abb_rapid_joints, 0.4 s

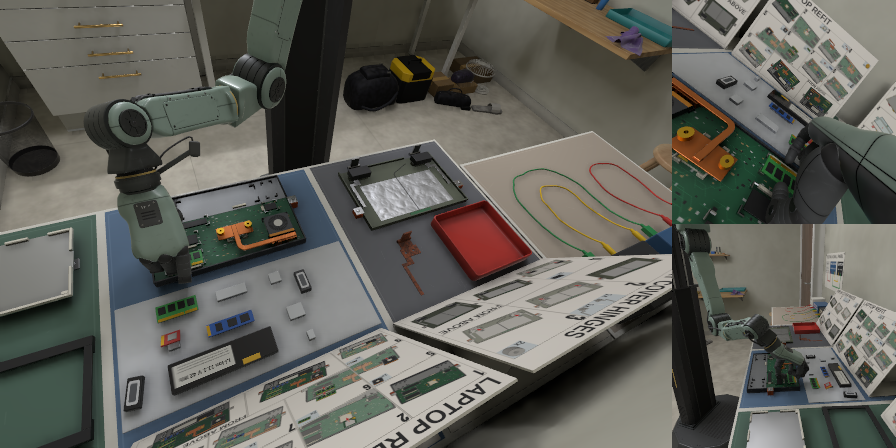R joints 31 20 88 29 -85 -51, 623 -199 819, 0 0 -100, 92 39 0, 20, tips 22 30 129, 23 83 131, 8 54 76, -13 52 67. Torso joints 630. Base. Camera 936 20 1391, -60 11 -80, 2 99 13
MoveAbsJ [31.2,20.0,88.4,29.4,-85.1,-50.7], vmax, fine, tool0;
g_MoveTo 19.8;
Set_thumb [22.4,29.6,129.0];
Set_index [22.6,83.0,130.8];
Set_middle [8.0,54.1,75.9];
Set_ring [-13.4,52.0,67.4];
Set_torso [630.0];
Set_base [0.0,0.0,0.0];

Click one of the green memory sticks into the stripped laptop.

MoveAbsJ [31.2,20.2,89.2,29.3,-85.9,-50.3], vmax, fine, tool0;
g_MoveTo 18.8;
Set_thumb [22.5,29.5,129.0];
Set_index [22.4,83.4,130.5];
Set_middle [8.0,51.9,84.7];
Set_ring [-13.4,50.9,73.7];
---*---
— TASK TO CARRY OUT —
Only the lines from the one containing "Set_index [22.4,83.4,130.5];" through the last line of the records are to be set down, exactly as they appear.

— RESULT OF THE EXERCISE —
Set_index [22.4,83.4,130.5];
Set_middle [8.0,51.9,84.7];
Set_ring [-13.4,50.9,73.7];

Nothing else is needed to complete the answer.